The Materials Core provides samples of well-characterized Superfund-related particles and surrogates designed to test specific research hypotheses for study by the 6 research projects. The Core was constructed to assist in the study of the health and environmental effects of environmentally persistent free radicals (EPFRs) associated with transition metal-containing particulate matter (PM). Our researchers have discovered EPFRs are formed by chemisorption of aromatic chlorinated benzenes, chlorinated phenols, and other types of phenols to metal oxides, followed by electron transfer that reduces the metal and forms the EPFR. These EPFRs can persist in the environment and are biologically active. At high concentrations in combustion and thermal processing systems, they also self-react to form new pollutants such as polychlorinated dibenzo-p-dioxins and dibenzofurans. Because fine particles and ultrafine particles have high surface-to-volume ratios and increased reactivity due to unsatisfied valences, they may be particularly prone to EPFR formation. The Core has developed facilities and techniques to synthesize: i) fine and ultrafine particles of silica coated with a monolayer of transition metals such as copper oxide and iron oxide; ii) fine and ultrafine silica particles containing size-controlled nanodomains of the same transition metals; iii) ultrafine particles of pure copper and iron oxides; iv) any of these particles with associated environmentally persistent free radicals (EPFRs); and v) appropriate control samples. The Core has also established the capabilities to characterize field samples from contaminated Superfund soils and particulate emissions of devices for thermal treatment of hazardous substances for EPFRs using electron paramagnetic resonance (EPR) spectroscopy and molecular precursors using GC-MS and other standard laboratory techniques. The Core has developed systematic approaches for receiving sample requests, establishing chain of custody, and storing particles under vacuum where they will not degrade prior to use. The Core Director has a record of successful collaborations with each of the Project Leaders over the past 5 years, leading to multiple publications.

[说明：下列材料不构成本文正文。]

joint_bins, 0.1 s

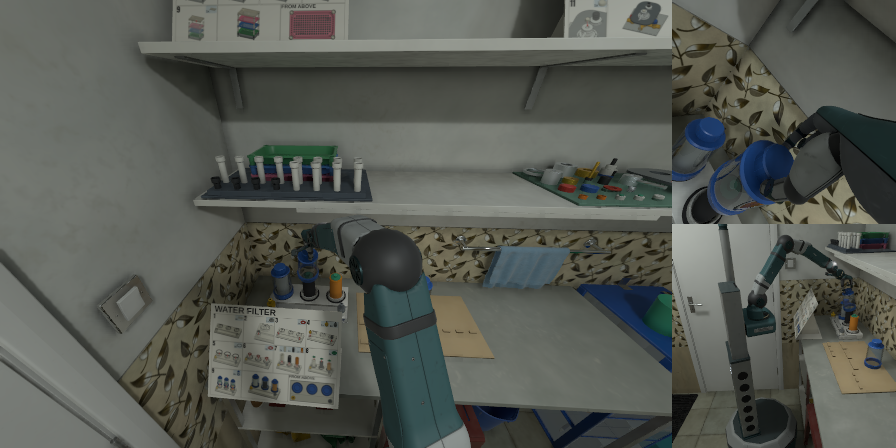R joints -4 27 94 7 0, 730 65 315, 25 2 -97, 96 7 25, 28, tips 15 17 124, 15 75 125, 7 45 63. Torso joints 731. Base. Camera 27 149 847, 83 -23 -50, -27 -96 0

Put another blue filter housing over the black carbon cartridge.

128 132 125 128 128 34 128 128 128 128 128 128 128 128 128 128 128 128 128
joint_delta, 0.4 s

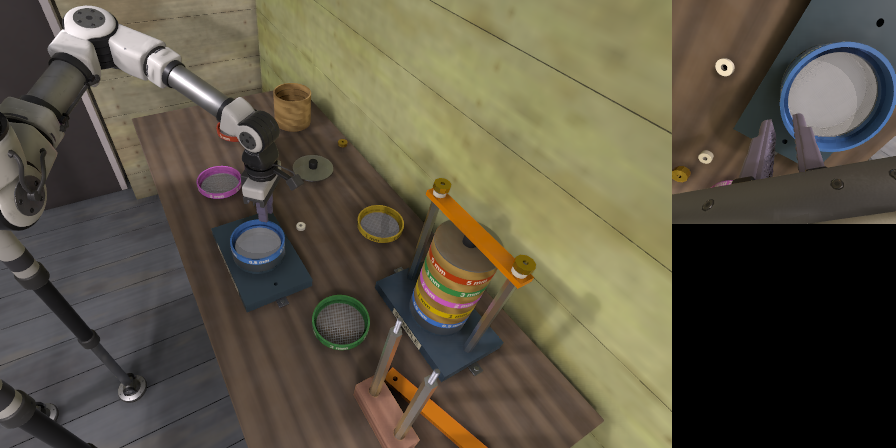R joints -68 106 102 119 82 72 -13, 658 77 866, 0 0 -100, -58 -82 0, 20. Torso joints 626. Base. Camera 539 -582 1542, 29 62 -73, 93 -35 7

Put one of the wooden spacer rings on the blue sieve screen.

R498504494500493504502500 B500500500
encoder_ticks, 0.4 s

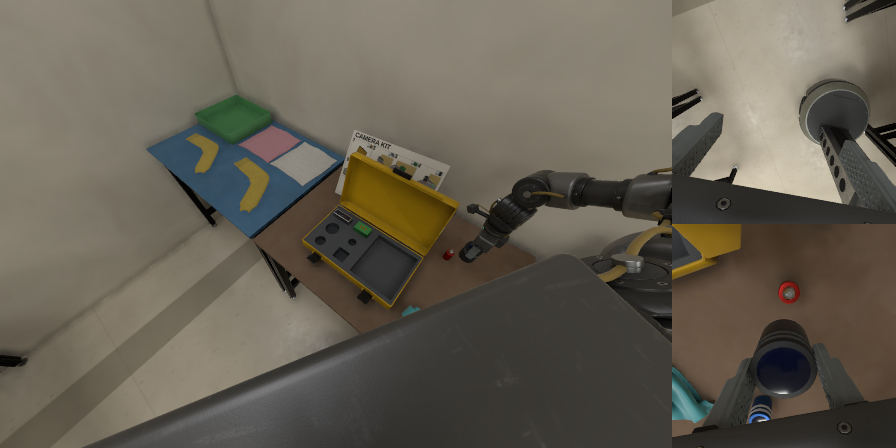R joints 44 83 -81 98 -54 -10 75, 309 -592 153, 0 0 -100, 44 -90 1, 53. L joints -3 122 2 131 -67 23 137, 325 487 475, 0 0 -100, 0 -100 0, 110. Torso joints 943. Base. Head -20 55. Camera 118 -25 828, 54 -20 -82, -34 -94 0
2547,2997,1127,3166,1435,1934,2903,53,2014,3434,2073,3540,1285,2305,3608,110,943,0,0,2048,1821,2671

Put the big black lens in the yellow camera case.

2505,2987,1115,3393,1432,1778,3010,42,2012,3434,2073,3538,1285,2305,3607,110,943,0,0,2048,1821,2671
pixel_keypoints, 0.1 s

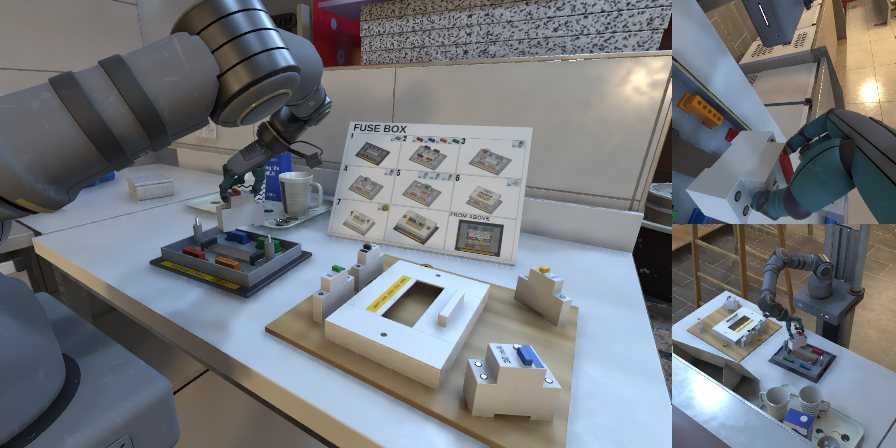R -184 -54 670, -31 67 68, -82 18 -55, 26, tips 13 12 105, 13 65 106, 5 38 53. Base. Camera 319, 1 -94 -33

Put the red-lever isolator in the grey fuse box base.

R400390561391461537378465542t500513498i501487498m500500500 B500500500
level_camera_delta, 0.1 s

材料核心提供了与超级基金相关的良好表征的粒子和替代物样本，旨在测试 6 个研究项目的具体研究假设。该核心的构建是为了协助研究与含过渡金属的颗粒物 (PM) 相关的环境持久性自由基 (EPFR) 对健康和环境的影响。我们的研究人员发现 EPFR 是通过芳香族氯化苯、氯化苯酚和其他类型的酚类化学吸附到金属氧化物上形成的，然后通过电子转移还原金属并形成 EPFR。这些 EPFR 可以持久存在于环境中并且具有生物活性。在燃烧和热处理系统中浓度较高时，它们还会发生自反应，形成新的污染物，例如多氯二苯并二恶英和二苯并呋喃。由于细颗粒和超细颗粒具有较高的表面积与体积比，并且由于价态不满足而导致反应性增加，因此它们可能特别容易形成 EPFR。该核心开发了合成设施和技术： i) 涂有单层过渡金属（如氧化铜和氧化铁）的二氧化硅细颗粒和超细颗粒； ii) 含有相同过渡金属的尺寸受控纳米域的细二氧化硅颗粒和超细二氧化硅颗粒； iii) 纯铜和铁氧化物的超细颗粒； iv) 任何与环境持久性自由基 (EPFR) 相关的颗粒； v) 适当的对照样品。该核心还建立了利用电子顺磁表征来自受污染的超级基金土壤的现场样品和 EPFR 有害物质热处理装置的颗粒排放的能力。使用 GC-MS 和其他标准实验室技术进行共振 (EPR) 光谱和分子前体分析。该核心开发了系统方法来接收样品请求、建立监管链以及在真空下储存颗粒，使它们在使用前不会降解。核心总监在过去 5 年里与每位项目负责人都有成功合作的记录，并发表了多篇出版物。